Natural join switch option [DONE]

Hi

In the join transformation, could we have a 'natural mode' switch to make join on all the common fields between the 2 tables.

Regards

Hi

I have to migrate a kimball style datawarehouse to a datalake so I need to generate flat files from star/snowflake schema

i.e.:
sales fact → product → product sub category → product category
sales fact → geography → sales territory
sales fact → promotion
I would like to create a loop that browse up the foreign keys and create a flat file containing the facts and all the dimension attributes
I can’t do it because I need to define case by case the matching columns in the EM Join table transformation.
A natural join transformation would make the join on all the matching column names and inject all the non matching columns.
It would reproduce the behavior of the Join instruction of Qlik.
Used in an iterate loop, I could have an automated process to migrate datawarehouses to data catalog and be sure I don’t miss a column

Regards

1 Like

Hello Christophe,

I’m not sure if it can help, and others might have better ideas, but my initial try on this would be as follows:

  1. In a parent module, provide the two table(s) to be joined (e.g. dbo.fact_Sales and dbo.dim_Promotion)
  2. In the same parent module, fetch the fieldnames of each of these tables (e.g. if it’s about database tables, you might use the sys information schema)
  3. Identify which fieldnames appear more than once (e.g. grouped by fieldname, count and concatenate the tables) and filter on these fields - lets call them joinfield_names
  4. Split the concatenation of tables into distinct rows, and aggregate again - this time grouping by table_name and concatenating the joinfield_names
  5. Process the concatenation of joinfield_names so that you can evaluate them (using eval) as a unique join key when passing them in a submodule.
  6. Pass the table_name and joinkey computation as parameters to a submodule
  7. In the submodule, load all data of both tables separately. Compute the joinkey as a new field on both side using eval(). Then join on this joinkey field, and drop this field.
  8. Do this join on both sides and append both result tables.

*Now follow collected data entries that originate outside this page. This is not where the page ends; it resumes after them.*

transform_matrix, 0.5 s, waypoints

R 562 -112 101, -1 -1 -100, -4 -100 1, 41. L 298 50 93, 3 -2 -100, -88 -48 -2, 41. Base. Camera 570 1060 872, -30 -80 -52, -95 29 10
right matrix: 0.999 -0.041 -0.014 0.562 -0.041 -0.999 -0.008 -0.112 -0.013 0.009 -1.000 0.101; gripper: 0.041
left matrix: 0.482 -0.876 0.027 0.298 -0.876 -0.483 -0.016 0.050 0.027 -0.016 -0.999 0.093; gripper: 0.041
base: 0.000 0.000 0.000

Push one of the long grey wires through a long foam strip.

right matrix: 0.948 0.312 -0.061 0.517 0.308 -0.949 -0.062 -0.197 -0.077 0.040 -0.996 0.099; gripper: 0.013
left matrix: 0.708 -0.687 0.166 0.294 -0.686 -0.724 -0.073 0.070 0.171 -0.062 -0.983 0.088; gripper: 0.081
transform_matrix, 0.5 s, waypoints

I have sketched it out in a small .morph project (simplified into a single module), but in doing this I realize:

  • this approach would become quite more complex if you want to join more than two tables at once. I wouldn’t know how to do this in EasyMorph.
  • I’m not sure how to make the ‘Merge’ dynamic in terms of the attribute fields, which will be different for each table set. In the example, the joining of the ‘Description’ field is hard-coded.
  • Because of these limitations, I would tend to do the submodule work (loading the tables and joining them with all attributes) in a SQL Command action

KR

David
idea_for_Natural join switch option.morph (14.4 KB)

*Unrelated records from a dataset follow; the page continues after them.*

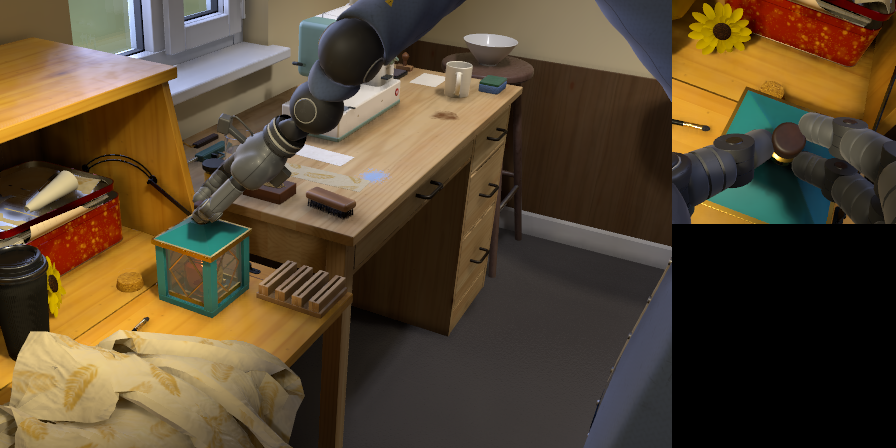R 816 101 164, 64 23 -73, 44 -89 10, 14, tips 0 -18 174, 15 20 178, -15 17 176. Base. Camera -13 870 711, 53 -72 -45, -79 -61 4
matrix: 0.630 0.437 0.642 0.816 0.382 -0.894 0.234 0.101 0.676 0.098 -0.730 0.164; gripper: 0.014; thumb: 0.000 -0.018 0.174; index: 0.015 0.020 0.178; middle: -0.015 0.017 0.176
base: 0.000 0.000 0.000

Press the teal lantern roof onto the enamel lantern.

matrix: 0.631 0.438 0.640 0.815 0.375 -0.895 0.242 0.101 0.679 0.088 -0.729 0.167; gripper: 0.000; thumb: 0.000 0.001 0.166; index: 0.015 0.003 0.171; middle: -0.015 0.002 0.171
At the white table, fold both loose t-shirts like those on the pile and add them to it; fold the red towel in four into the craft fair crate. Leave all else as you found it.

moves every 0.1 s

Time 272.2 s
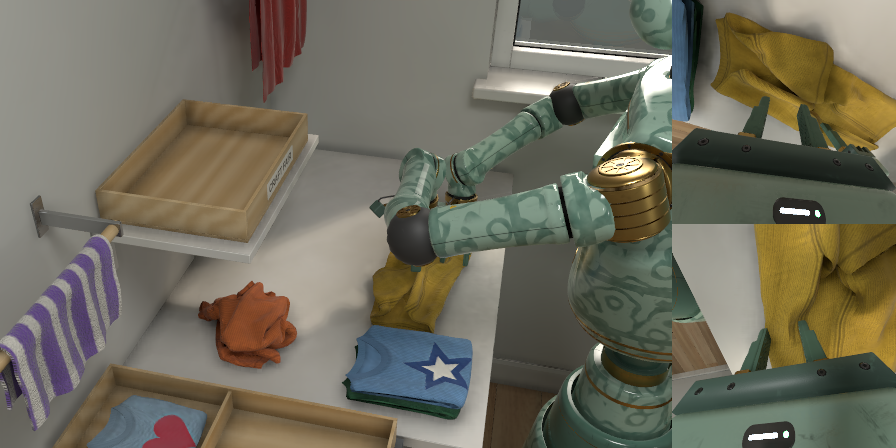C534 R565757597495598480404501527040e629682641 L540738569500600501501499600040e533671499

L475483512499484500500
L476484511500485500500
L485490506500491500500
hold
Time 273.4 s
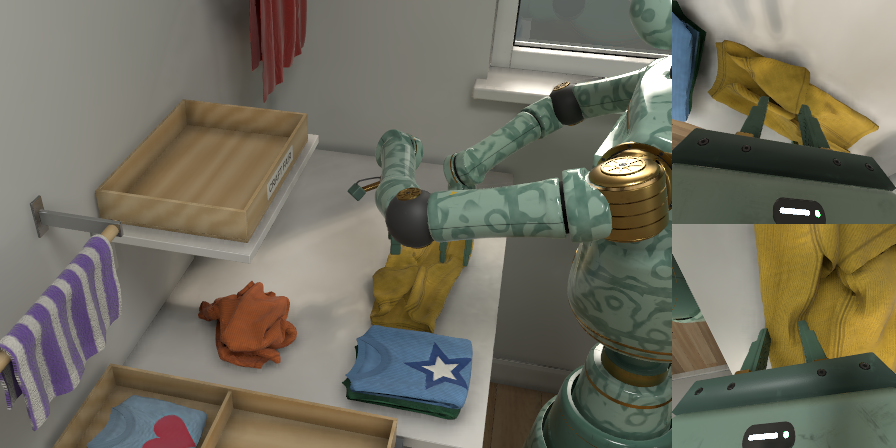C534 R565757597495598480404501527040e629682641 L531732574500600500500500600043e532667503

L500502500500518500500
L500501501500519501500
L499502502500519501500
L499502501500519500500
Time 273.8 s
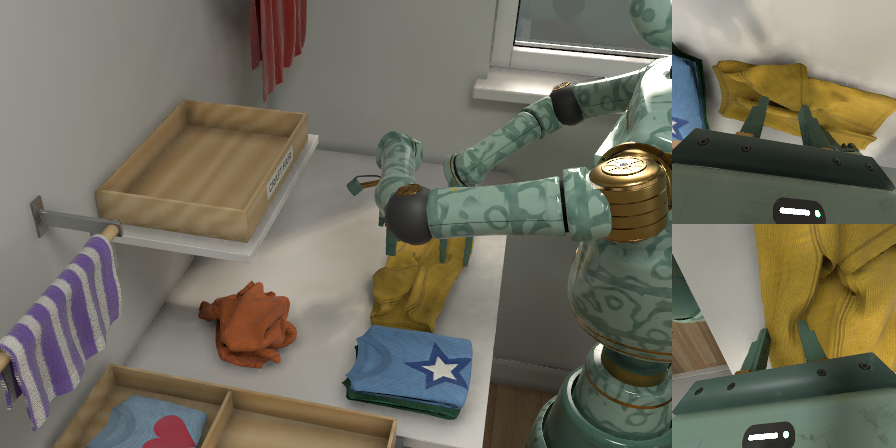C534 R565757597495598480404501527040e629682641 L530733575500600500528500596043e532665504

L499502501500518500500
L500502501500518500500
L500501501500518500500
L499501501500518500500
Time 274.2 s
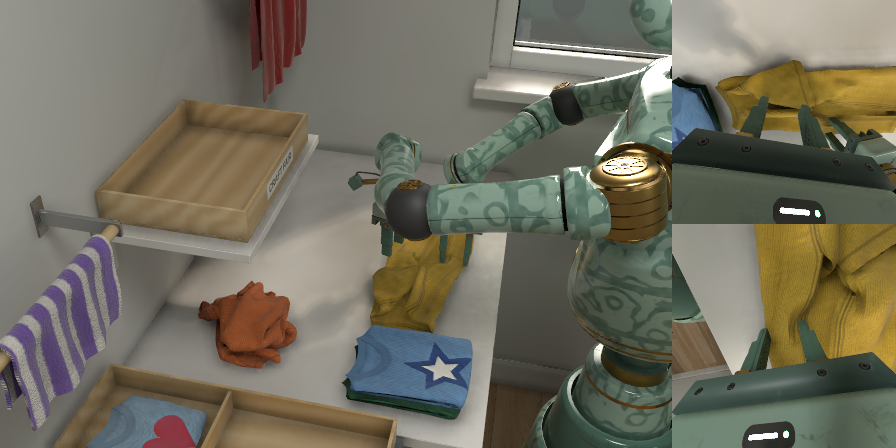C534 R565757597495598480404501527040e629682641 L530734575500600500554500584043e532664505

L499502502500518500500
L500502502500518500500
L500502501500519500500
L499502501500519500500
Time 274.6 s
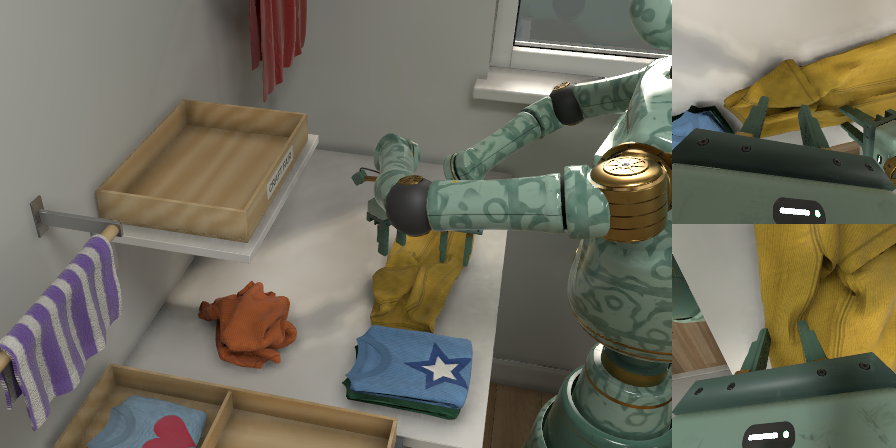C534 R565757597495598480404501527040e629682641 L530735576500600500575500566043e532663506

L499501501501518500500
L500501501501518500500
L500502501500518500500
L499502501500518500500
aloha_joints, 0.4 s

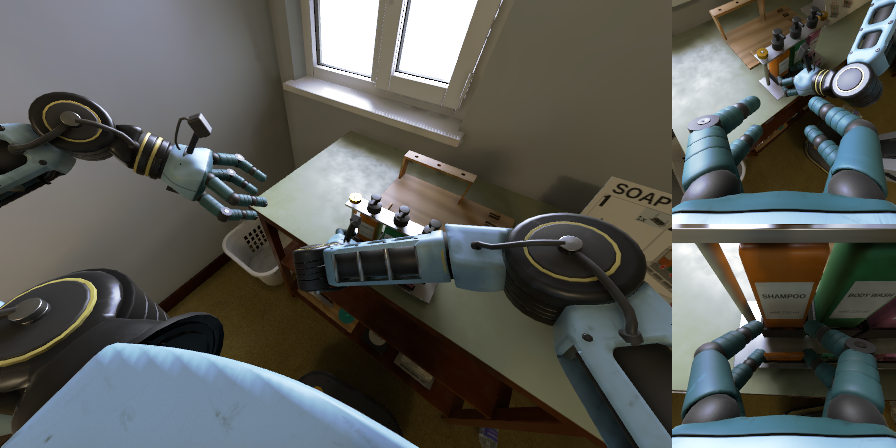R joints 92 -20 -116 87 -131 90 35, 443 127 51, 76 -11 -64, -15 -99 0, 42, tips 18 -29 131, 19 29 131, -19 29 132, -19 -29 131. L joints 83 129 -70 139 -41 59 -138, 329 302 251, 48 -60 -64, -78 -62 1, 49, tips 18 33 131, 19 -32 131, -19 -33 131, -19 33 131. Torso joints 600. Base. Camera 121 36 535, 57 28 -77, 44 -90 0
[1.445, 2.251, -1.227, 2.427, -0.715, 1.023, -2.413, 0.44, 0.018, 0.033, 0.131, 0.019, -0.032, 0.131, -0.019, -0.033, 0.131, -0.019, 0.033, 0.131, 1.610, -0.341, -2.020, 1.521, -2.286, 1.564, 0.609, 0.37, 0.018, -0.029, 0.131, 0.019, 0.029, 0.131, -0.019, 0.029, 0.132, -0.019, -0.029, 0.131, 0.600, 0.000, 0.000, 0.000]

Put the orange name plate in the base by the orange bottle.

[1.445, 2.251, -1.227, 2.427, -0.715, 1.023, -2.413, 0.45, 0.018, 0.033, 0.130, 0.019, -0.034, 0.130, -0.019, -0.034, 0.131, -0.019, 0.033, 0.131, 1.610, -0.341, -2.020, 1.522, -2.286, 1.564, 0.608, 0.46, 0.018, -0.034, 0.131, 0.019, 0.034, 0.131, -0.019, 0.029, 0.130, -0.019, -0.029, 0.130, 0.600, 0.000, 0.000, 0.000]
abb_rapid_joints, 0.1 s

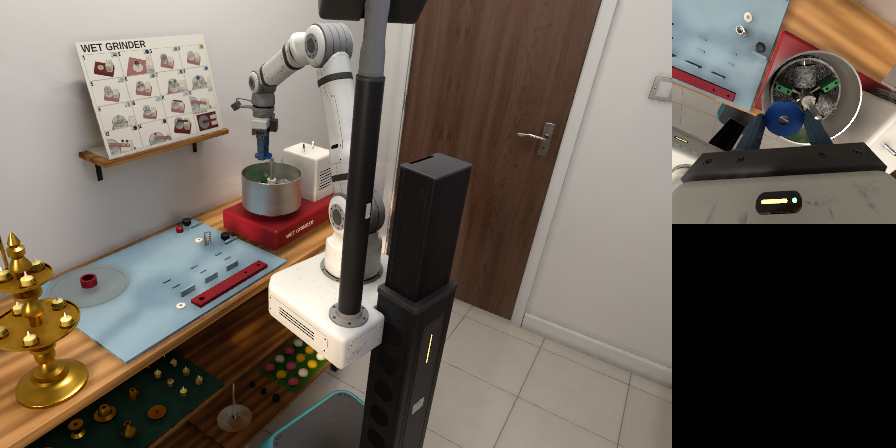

Note that, given this is a feature request, the addition of a ‘natural join’ option would indeed be great (to avoid the logic I describe above).
In this same regard, it would be great if the Merge action was expanded by:

  • allowing a switch to select all fields as fields to join (instead of a checkbox for each specific field)
  • allowing an option to automatically join based on equal field names
  • allowing a switch to join regardless of data type (making that text(1) and numeric(1) would be joined - in the current version, the join keys need to have the same data type in both tables)
  • allowing a switch to explicitly allow/disallow joining on empty fields (in the current version, this join is always allowed - so empty values in the join fields are treated as a match)

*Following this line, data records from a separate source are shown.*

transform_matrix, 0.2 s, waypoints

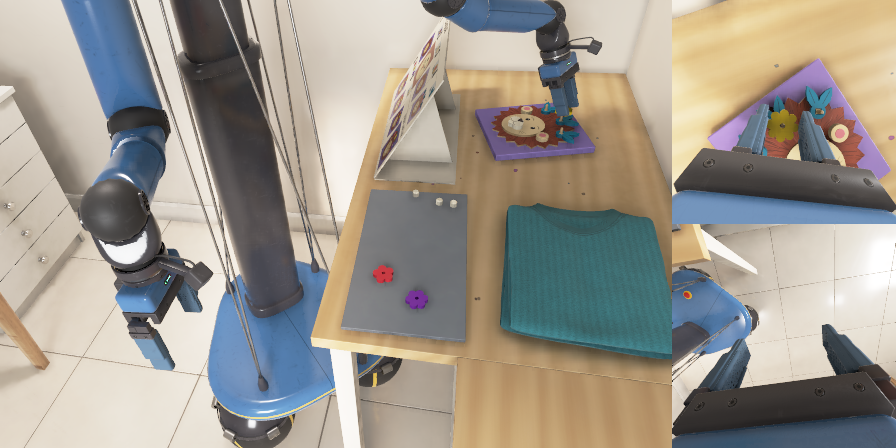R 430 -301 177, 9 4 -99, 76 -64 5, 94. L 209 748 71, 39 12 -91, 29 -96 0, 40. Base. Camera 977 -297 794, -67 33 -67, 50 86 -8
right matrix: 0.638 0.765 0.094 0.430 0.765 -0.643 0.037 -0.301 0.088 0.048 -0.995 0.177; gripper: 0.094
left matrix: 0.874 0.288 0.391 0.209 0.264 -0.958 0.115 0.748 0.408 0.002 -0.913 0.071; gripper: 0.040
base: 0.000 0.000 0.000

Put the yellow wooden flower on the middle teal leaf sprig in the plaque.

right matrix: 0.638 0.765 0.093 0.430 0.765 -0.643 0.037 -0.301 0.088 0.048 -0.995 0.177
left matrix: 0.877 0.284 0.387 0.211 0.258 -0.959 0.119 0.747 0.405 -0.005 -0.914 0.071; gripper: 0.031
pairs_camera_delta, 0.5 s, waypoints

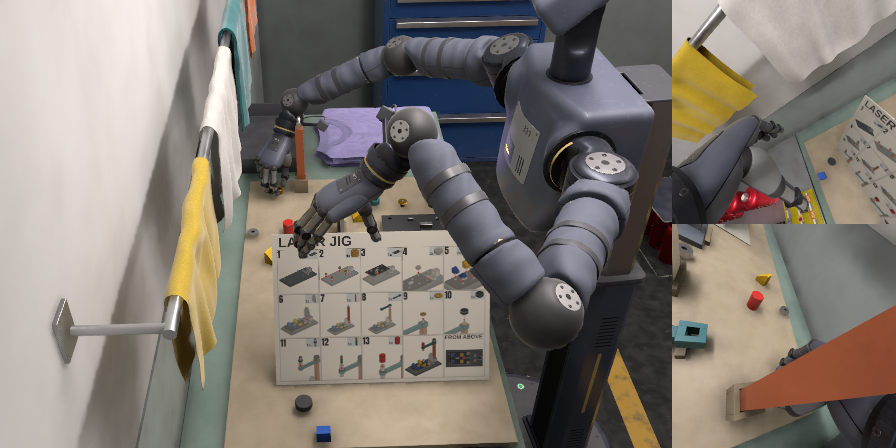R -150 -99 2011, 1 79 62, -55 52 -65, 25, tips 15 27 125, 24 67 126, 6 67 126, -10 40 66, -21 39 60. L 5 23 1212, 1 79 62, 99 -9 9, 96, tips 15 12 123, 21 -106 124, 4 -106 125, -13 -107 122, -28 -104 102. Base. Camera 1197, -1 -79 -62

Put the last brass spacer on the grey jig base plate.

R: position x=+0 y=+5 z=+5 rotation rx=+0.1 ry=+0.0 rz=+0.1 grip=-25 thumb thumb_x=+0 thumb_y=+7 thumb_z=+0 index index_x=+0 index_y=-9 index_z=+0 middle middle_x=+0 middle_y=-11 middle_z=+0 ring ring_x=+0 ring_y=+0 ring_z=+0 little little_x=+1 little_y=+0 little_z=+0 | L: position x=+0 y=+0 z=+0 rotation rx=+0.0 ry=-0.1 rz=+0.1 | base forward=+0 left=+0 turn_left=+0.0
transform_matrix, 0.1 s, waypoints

Sincere apologies for hijacking this post, just sharing some thoughts!

1 Like

David,

Thanks for post, it’s always valuable to go deep in this kind of thoughts.
Indeed, I’m just looking for a simple way to reproduce the Qlik join instruction.
So it would be based on equal field names.
I’ve built a workaround by generating SQL scripts with EM but this is quite cumbersome.
I’d like it to be a specific transformation and not some options to activate in the existing Join transformation.

Regards

Interesting! Never thought of such a use case. Effectively, it’s about being able to dynamically define fields to join.

2 Likes

The capabilities to work in “dynamic” mode with EM are very powerful but 3 transformations can’t be used (as far as I can see) : the Join, the Unpivot and the keep/remove matching. for the Unpivot I would need a switch between “pivot columns except” (as it is now) and “pivot only these columns”. For the keep/remove, I often use it before a Join to make it an “inner” join.
Dynamic mode is rarely possible on ETL tools as they are column based (you design the transformation flow by column). EM is table based, you can create transformation without knowing in advance the table profil.
Maybe you have here a good subject for a linkedin post ?

Regards

UPDATE

The “Natural merge” action is confirmed for v5.6 and is planned for release in a couple of weeks. It will have 4 modes:

  • Lookup
  • Inner join
  • Left join
  • Full join
4 Likes

Hi,

Thanks, it's very powerful and time saving. I love it.

Regards